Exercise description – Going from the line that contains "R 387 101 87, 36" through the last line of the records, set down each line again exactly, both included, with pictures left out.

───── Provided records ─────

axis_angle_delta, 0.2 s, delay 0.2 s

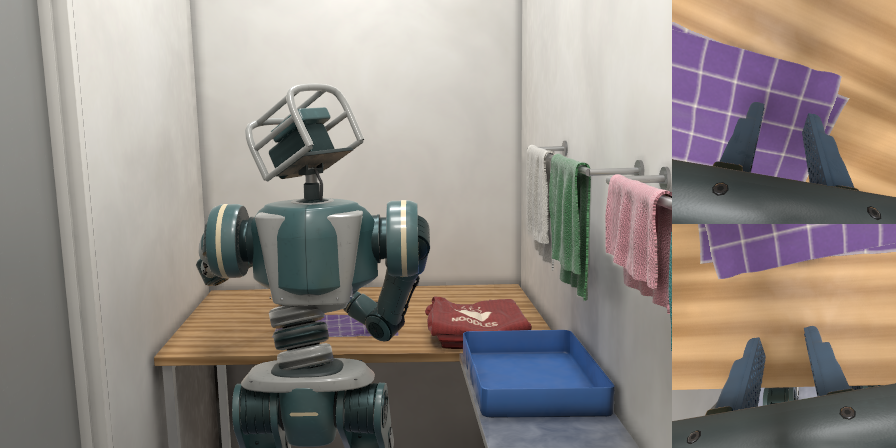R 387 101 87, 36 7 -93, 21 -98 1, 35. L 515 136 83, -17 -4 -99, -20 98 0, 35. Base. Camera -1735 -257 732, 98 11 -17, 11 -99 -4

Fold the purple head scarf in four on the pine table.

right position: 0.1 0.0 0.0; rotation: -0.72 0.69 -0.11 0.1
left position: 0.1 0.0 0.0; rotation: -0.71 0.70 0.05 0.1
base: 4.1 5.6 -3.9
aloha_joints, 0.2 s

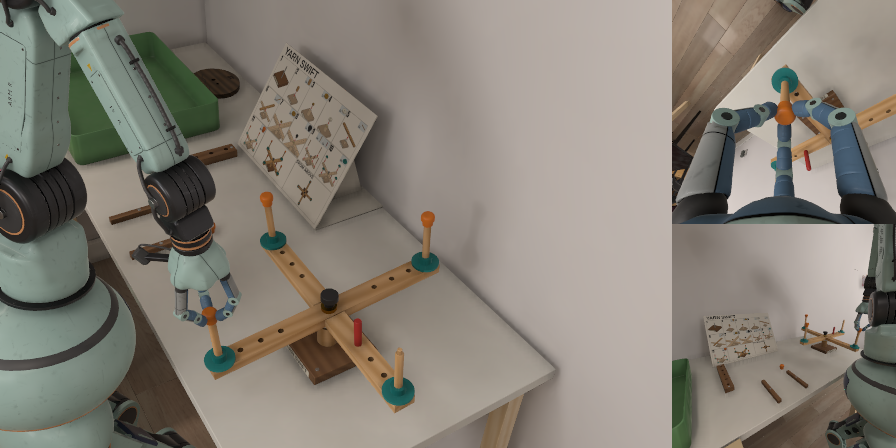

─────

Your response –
R 387 101 87, 36 7 -93, 21 -98 1, 35. L 515 136 83, -17 -4 -99, -20 98 0, 35. Base. Camera -1735 -257 732, 98 11 -17, 11 -99 -4

Fold the purple head scarf in four on the pine table.

right position: 0.1 0.0 0.0; rotation: -0.72 0.69 -0.11 0.1
left position: 0.1 0.0 0.0; rotation: -0.71 0.70 0.05 0.1
base: 4.1 5.6 -3.9
aloha_joints, 0.2 s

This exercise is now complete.